WISP: Waste- and Interference-Suppressed Distributed Speculative LLM Serving at the Edge via Dynamic Drafting and SLO-Aware Batching
New research tackles LLM serving bottlenecks, improving system goodput by up to 3.7x over prior methods.
A research team from Virginia Tech and Queen's University Belfast has introduced WISP, a novel system designed to optimize how large language models (LLMs) are served across distributed networks, particularly at the edge. The core problem they address is the current inefficiency where most LLM inference requests from smartphones and laptops are sent to centralized data centers, overloading servers while leaving powerful edge devices underutilized. WISP employs a technique called speculative decoding, where smaller models on edge devices quickly generate "draft" tokens that a larger, more accurate model in the cloud then verifies. This balances the computational load.
However, the researchers identified two major bottlenecks in this distributed approach: Wasted Drafting Time (when edge devices draft tokens the server ultimately rejects) and Verification Interference (where verification requests from many edges overwhelm the central server). WISP tackles these with three intelligent components: a speculation controller that dynamically adjusts how many tokens to draft based on predicted acceptance rates, a verification time estimator, and an SLO-aware batch scheduler that efficiently groups verification requests. The results are significant, with the system achieving up to a 2.1x improvement in capacity over purely centralized serving and a 4.1x boost over a prior distributed method called SLED, all without sacrificing the model's output quality.
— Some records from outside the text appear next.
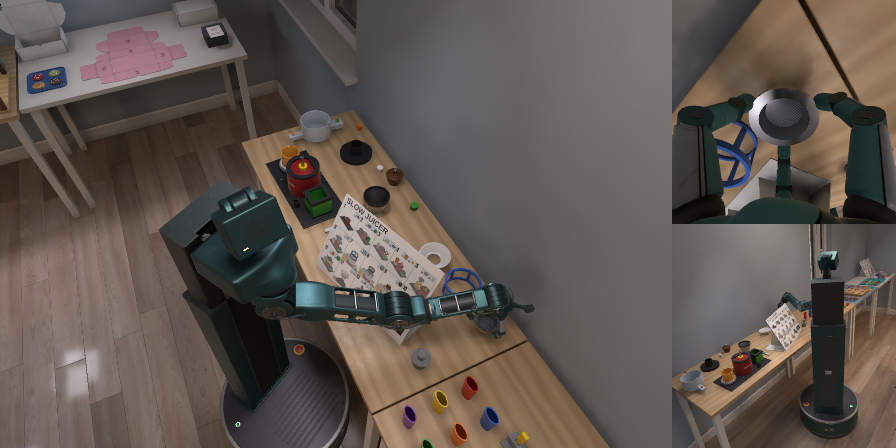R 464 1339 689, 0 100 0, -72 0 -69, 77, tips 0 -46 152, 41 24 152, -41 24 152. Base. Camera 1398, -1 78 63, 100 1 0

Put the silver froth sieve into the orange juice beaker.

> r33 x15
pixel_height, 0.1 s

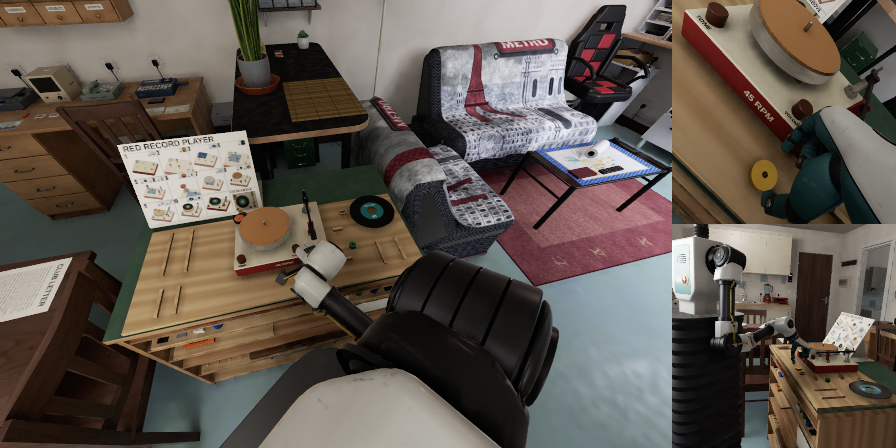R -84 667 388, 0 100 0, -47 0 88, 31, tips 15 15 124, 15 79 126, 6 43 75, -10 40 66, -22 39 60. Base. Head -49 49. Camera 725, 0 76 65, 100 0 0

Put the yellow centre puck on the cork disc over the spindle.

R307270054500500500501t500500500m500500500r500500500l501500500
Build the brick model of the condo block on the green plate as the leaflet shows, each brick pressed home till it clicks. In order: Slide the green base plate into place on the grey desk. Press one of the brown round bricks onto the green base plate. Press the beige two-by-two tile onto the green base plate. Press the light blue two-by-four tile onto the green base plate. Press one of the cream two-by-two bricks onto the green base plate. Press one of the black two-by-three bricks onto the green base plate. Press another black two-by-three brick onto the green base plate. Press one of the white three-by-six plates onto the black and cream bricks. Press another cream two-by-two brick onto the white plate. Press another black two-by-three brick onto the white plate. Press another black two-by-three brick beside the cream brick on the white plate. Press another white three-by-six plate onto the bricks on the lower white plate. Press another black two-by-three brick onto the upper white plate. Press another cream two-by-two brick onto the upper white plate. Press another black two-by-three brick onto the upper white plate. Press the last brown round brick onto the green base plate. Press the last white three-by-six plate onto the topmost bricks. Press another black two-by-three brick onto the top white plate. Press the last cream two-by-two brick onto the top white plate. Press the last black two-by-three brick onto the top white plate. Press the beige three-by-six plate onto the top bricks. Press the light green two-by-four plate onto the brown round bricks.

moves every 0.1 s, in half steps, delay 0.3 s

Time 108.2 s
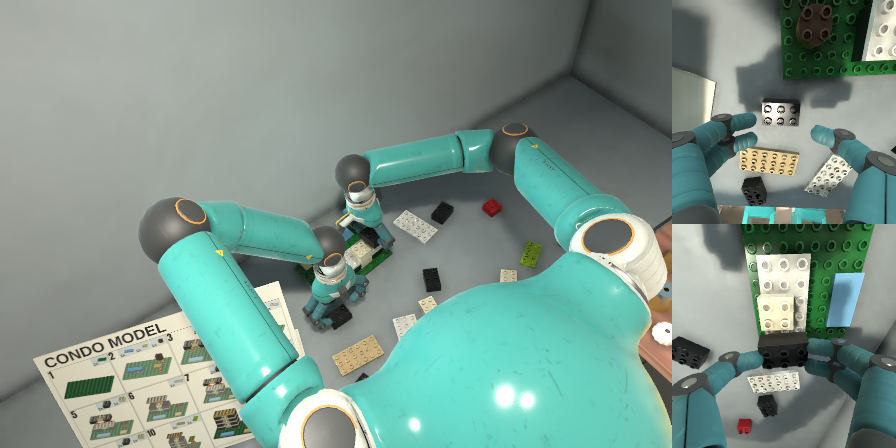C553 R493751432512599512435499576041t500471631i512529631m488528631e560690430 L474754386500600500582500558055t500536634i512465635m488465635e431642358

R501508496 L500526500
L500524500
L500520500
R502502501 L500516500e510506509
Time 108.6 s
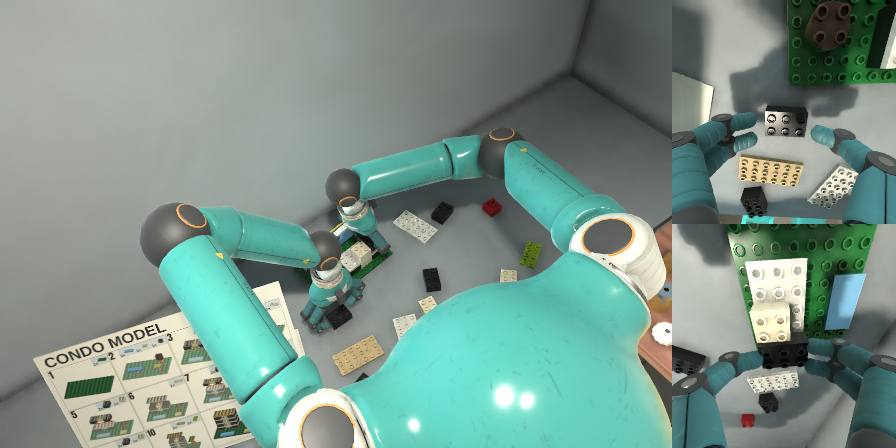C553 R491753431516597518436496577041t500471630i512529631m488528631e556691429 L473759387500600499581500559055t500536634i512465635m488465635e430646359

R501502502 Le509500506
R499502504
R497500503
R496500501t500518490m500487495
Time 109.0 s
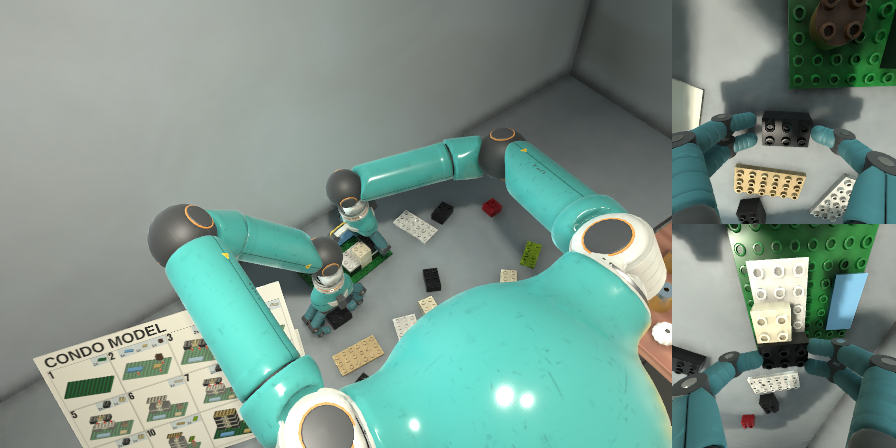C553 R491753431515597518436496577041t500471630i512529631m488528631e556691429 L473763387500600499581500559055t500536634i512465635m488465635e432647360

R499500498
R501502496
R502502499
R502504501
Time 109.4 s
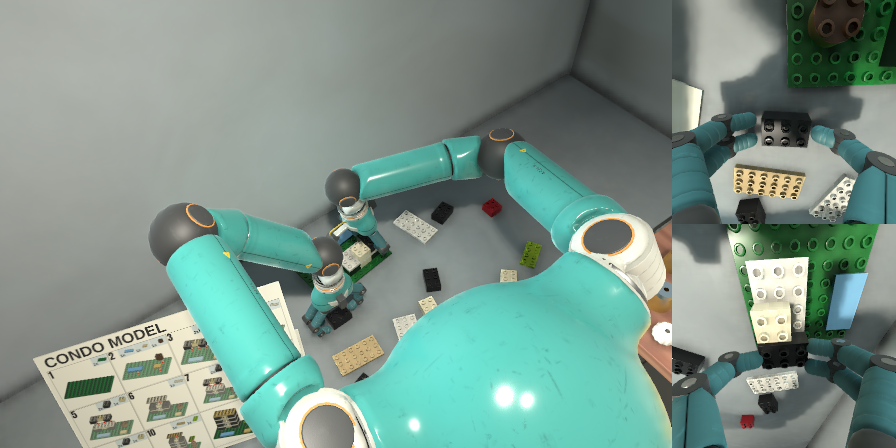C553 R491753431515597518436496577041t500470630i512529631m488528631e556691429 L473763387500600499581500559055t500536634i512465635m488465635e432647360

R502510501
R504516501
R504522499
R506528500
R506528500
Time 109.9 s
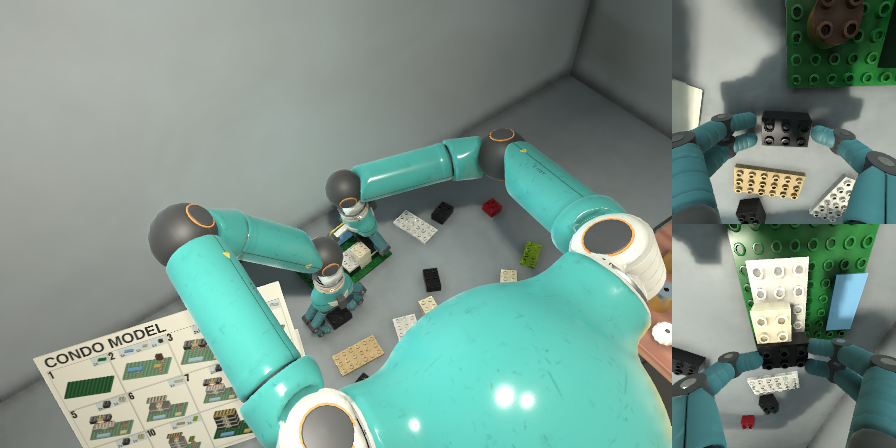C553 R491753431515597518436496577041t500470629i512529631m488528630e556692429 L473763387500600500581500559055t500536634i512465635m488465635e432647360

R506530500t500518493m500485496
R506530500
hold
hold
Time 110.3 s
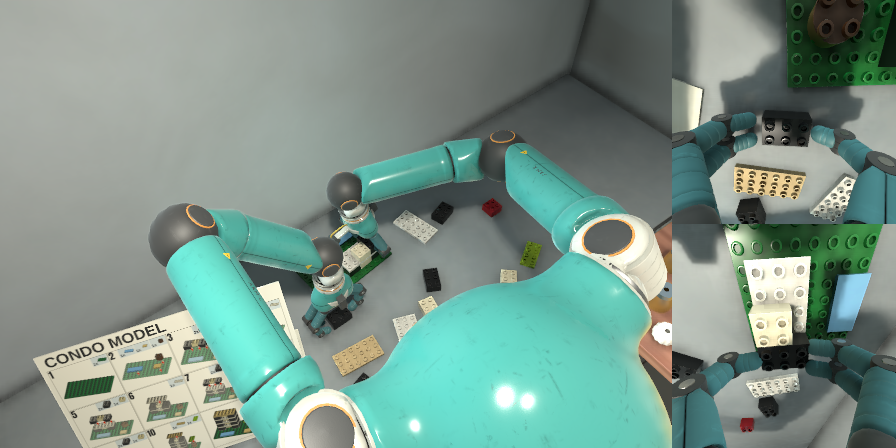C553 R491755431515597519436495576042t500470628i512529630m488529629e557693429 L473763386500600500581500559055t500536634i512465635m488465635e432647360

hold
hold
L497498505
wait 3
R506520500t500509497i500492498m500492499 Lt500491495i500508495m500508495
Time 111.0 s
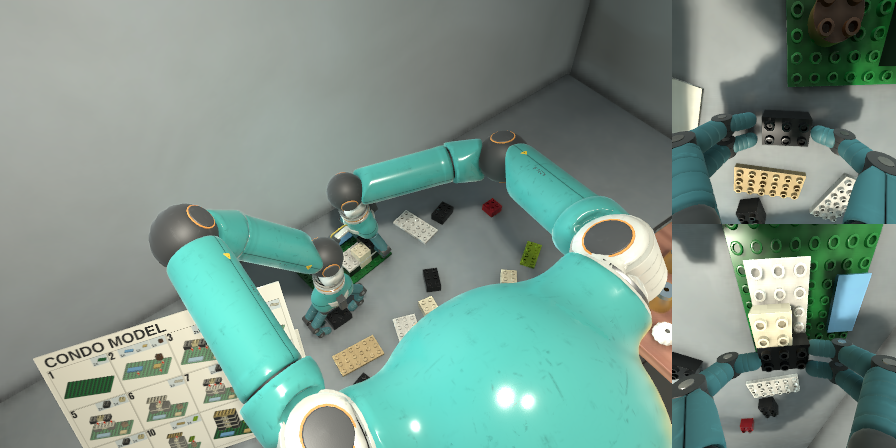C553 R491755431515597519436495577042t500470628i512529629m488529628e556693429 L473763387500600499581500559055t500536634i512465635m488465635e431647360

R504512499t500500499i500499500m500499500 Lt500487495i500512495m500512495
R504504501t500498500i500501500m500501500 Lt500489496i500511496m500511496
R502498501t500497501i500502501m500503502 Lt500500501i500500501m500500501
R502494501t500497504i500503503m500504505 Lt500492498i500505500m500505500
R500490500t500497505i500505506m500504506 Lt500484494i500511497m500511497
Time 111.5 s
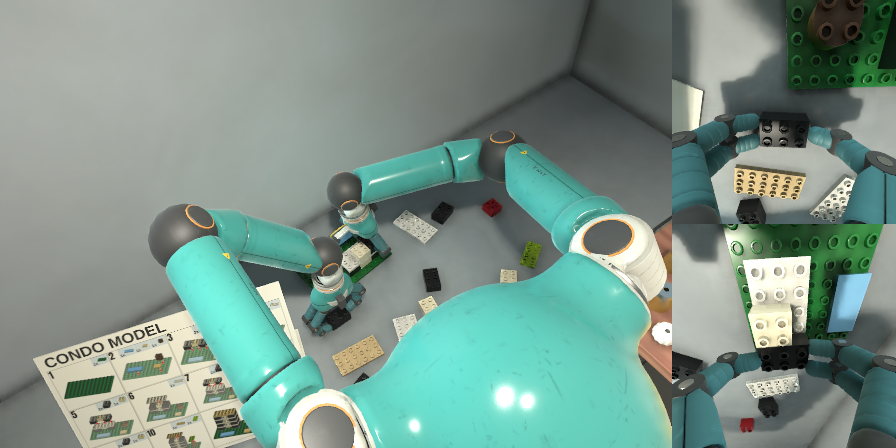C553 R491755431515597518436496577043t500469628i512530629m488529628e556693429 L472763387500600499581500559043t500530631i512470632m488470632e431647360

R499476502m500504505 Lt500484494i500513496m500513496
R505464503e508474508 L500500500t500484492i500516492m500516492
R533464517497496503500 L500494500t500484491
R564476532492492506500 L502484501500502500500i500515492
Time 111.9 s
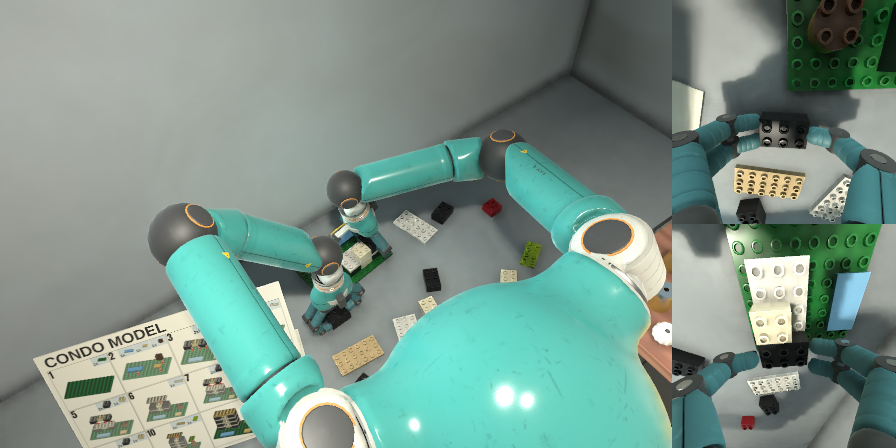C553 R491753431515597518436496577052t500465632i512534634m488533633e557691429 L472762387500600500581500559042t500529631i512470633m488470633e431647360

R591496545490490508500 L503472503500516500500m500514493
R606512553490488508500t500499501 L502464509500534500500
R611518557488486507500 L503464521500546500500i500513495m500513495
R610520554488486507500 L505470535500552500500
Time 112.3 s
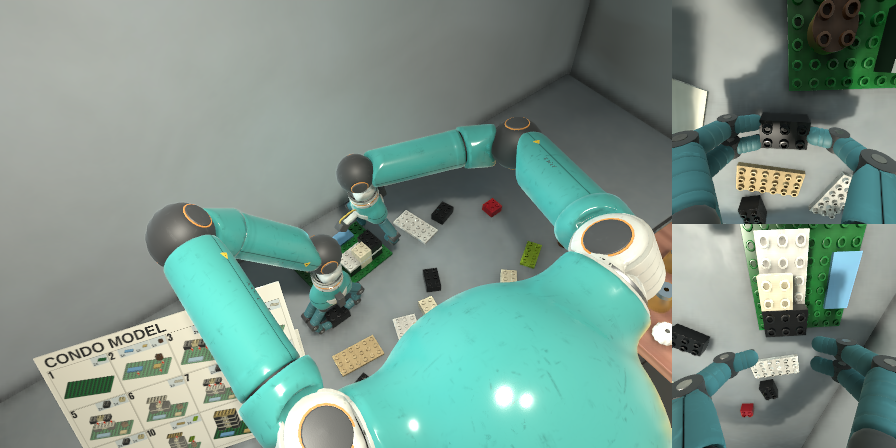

- Improves system capacity by up to 4.1x and goodput by 3.7x compared to the SLED method for distributed serving.
- Uses dynamic drafting to suppress wasted edge computation and SLO-aware batching to manage server verification load.
- Enables lossless speculative decoding, balancing workload between edge and cloud without compromising LLM output accuracy.
Why It Matters
This could drastically reduce cloud costs and latency for AI applications, making advanced LLMs more scalable and responsive on everyday devices.